From that link...the first sentence is: "I'm interested in whether the "spirit" of a team has any effect on its play..."

To me, this is a no-brainer in that of course the spirit of a team (aka their momentum) will impact their performance. Think of any time you have played any type of competitive sport (or even watched it on TV). If your team is on a "hot-streak", your spirit is up and you play better and better (unless you get cocky and give up trying because you think you're that good). On the same hand, the other team's morale is lowered, and they are more likely to realize they can't win/have tried their best and lost X-games in a row.

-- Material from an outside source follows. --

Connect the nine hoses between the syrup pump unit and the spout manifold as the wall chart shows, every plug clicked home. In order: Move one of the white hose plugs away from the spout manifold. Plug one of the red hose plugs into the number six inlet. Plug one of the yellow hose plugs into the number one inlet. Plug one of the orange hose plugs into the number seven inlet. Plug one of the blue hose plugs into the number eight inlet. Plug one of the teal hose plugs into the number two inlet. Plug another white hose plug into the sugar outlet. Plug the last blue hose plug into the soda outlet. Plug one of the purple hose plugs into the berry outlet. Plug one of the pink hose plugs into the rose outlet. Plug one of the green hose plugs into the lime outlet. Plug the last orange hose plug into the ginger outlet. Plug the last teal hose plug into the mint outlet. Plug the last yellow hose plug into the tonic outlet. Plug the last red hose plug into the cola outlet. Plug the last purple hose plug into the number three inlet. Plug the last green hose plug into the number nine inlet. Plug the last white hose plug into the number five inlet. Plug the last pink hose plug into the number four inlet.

So, with regards to this specific question, if you are looking MATHEMATICALLY at the answer to your question, there is a 50% chance for each team to win the final game GIVEN that they each play equally as well as they have in the past, and you don't take morale/spirit/whatever into account. HOWEVER, if you do take that into account, I agree the team that just won 7 games in a row is more likely to win the last game...however, I don't think there is any way to actually quantify the percentage of this advantage.

There are also many other reasons the second team could have a better chance. For example, team 1 could have injured their best player in game 7, which is what caused team 2 to have the competitive advantage. I'm just presenting this to emphasize that if you look at REAL WORLD data, then yes, team 2 will show a more likely chance of winning the last game, but if everything is equal and you take out all unseen factors, then it is completely even.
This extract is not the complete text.